Fall asleep faster
I can't go to sleep at night. What are some helpful ways to help me go to sleep faster?
Sleep can sometimes prove elusive. Even more mystifying is the fact that each person’s sleep latency—or the time it takes to fall asleep—is different; some people can be in dreamland in ten minutes while others struggle to get quality shut-eye and may take close to an hour to nod off completely. The toll of being tired is nothing to yawn at, especially when you have to be up and at ‘em early in the morning for work, study, or even play. If you’ve been consistently unable to fall asleep at night, you’re probably beyond counting sheep and drinking a glass of warm milk before bed.
Have you thought of your nighttime habits and how they might impact your ability to fall asleep? For example, is there something keeping you up at night? While there are many different conditions that can keep you from getting shut-eye, some are under your control. Here are some changes that you can consider making to your day that may make it easier to sleep:
- Create a bedtime schedule and routine. By going to sleep and waking up at the same times each day, your body may learn when it should prepare to rest and therefore allow you to fall asleep easier. Doing the same activities before going to bed such as reading a book or taking a bath can also help signal to your body that it should get ready to sleep.
- Keep your bedroom at a cooler temperature. As your body naturally decreases its temperature in preparation for sleep, keeping your bedroom between 60 and 67 degrees Fahrenheit may promote restfulness.
- Keep your bedroom dark and quiet to limit distracting stimuli. Turning off lights and drawing the blinds can help signal to your body and brain that it is time to sleep. It’s also a good idea to reduce screen time (i.e., phones, laptops, TVs, tablets) before bedtime.
- Engage in regular physical activity. Even following a low-impact fitness routine such as walking or yoga can reduce pent-up energy and make it easier to fall asleep at the end of the day.
- Finish eating meals about two or three hours before going to bed. Having a full stomach can make falling asleep uncomfortable.
- Consider an herbal remedy to help you sleep. Some medicinal plants that have been noted for sleep latency reduction are valerian, Indian ginseng, and Californian poppy. If you’d like to try these, it’s a good idea to talk with your health care provider first.

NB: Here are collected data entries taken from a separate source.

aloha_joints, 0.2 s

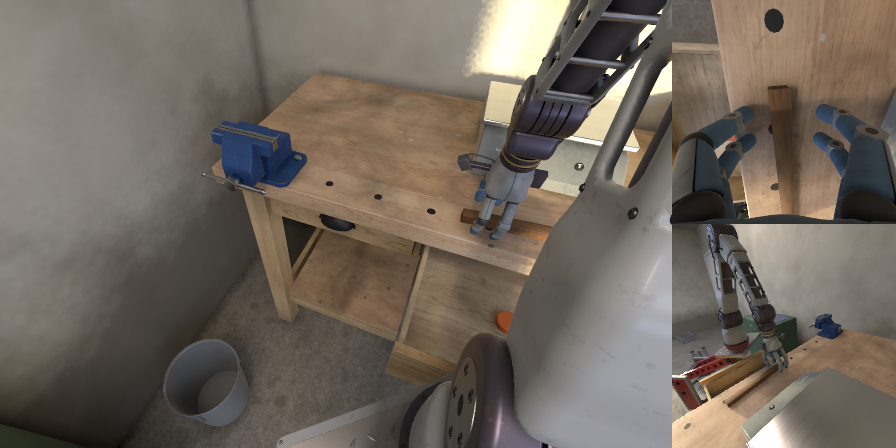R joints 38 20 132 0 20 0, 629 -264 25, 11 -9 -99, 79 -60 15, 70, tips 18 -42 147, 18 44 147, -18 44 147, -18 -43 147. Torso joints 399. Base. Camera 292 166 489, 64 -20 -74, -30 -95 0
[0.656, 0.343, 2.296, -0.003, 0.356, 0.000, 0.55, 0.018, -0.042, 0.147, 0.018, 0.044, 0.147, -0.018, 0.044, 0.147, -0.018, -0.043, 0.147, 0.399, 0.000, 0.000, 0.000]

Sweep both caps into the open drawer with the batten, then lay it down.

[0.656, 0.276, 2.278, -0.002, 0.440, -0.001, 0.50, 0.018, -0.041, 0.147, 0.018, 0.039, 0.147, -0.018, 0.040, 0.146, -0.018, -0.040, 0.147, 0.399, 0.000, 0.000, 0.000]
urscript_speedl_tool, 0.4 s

- Limit alcohol, nicotine, and caffeine intake close to bedtime. These three substances can disrupt sleep and cause you to wake up in the middle of the night. Therefore, you may find that reducing the amount that you consume before going to bed makes it easier to get some rest.
Ask yourself if environmental factors, eating habits, or daily routines may be keeping your eyes wide open. If it turns out that you already have the prime conditions for sleep established, it could be that stress or other worries are making it difficult to get some rest. Trying these suggestions may bring you some relief and get your mind to stop going into overdrive at night:
- Do something enjoyable and relaxing prior to bedtime. You can take a walk, chat with a friend, read something not related to school or work, take a bath, masturbate, etc. The idea here is to take your mind away from anything stressful or activating, allowing for greater ease into sleep.

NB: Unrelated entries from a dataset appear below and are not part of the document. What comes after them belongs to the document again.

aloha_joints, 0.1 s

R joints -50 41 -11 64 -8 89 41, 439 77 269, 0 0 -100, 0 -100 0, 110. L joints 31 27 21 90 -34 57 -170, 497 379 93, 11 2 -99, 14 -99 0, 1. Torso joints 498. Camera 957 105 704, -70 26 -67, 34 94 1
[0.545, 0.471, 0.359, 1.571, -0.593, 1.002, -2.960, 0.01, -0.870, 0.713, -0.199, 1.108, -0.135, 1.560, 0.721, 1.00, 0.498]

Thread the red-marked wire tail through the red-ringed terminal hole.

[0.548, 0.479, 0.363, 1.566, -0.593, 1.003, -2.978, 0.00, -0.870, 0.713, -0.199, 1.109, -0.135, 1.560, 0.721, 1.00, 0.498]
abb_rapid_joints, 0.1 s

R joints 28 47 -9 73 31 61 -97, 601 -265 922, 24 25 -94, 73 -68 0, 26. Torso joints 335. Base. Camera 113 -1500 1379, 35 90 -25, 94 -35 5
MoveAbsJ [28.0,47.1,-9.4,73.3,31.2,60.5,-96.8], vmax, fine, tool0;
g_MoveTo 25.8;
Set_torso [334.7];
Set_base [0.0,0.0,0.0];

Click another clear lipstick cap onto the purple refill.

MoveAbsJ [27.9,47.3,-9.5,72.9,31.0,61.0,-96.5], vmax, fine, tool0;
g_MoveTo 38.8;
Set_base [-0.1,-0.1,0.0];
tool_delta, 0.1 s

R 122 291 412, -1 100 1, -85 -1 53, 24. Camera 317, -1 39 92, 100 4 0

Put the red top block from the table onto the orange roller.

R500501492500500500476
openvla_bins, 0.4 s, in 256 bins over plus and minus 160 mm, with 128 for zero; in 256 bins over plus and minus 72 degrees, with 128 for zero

- Make tomorrow's to-do list before you call it a night. Not only might you be more organized for the next day, you may also have fewer dreams about to-do lists and a better night's sleep overall.
- Instead of lying awake with worries, write them down in a journal. When you're done, close the book and put it away. Better to leave your stressors on the night table than take them to bed with you.

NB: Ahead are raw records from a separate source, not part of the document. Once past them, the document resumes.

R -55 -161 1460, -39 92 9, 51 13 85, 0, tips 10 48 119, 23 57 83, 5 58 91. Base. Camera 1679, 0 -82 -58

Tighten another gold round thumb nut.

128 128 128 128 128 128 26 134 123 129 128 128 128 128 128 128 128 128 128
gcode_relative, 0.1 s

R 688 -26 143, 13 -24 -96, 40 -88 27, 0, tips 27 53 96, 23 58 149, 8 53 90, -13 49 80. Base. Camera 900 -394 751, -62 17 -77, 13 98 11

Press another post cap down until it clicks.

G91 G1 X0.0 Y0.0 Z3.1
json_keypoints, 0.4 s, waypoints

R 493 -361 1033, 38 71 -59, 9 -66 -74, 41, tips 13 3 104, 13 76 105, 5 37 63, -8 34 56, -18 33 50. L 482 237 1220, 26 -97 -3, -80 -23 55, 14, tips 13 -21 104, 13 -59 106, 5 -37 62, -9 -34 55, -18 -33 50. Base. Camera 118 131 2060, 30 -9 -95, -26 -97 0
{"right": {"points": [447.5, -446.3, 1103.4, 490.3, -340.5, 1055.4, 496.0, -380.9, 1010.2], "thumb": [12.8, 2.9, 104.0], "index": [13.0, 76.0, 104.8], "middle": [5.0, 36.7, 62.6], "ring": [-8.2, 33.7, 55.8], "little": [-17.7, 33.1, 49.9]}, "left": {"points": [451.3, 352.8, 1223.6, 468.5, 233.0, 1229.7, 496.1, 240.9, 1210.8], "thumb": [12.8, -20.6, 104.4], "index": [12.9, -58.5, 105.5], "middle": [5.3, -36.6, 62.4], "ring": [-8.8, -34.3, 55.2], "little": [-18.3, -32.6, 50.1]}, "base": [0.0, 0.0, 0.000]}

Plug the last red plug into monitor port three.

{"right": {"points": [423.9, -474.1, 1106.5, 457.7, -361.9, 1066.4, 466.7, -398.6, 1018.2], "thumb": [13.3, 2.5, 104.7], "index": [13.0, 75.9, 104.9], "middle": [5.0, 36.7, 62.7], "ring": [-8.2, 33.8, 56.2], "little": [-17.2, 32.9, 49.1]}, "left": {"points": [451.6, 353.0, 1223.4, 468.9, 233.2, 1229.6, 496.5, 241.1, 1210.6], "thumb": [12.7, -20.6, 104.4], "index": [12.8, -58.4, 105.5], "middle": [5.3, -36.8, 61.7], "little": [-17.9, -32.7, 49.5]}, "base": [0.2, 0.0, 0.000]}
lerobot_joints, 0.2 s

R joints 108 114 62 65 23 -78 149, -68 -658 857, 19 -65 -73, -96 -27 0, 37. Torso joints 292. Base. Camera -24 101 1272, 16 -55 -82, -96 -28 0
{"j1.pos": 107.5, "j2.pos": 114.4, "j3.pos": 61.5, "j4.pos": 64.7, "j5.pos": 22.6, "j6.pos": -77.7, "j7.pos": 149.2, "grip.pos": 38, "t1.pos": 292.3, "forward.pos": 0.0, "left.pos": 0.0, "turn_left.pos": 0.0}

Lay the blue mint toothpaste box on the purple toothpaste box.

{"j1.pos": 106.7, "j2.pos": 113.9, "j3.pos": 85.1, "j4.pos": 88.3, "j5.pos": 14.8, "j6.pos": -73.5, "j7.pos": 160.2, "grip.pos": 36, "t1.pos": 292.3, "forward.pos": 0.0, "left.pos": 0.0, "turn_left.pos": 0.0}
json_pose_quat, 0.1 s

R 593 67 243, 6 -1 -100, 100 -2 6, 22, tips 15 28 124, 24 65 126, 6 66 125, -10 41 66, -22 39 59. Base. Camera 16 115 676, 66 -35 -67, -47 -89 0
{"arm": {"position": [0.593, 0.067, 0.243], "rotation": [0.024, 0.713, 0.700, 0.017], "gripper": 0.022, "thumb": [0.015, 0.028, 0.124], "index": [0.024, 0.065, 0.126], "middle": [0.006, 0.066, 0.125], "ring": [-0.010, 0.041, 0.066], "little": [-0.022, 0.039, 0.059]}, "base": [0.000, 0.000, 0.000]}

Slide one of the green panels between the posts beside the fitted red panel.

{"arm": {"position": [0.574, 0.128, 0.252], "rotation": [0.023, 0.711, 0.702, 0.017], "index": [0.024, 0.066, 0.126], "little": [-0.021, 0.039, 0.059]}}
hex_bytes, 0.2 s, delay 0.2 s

- Listen to music or a guided imagery tape to help ease you into Zzz-land. While these techniques by themselves don’t necessarily improve sleep, they may help you relax so your mind is more ready for sleep. Research has also found that mindfulness meditation leads to improved quality of sleep for those with insomnia. You can find videos or playlists online that have pleasant scenes or narrations in which you visualize yourself relaxing. Progressive muscle relaxation is another exercise that may ease your body into sleep.
If these suggestions alone aren't enough to address the factors that are causing you lost sleep, combining them with counseling or speaking with a health care provider can be a sleep tonic worth considering.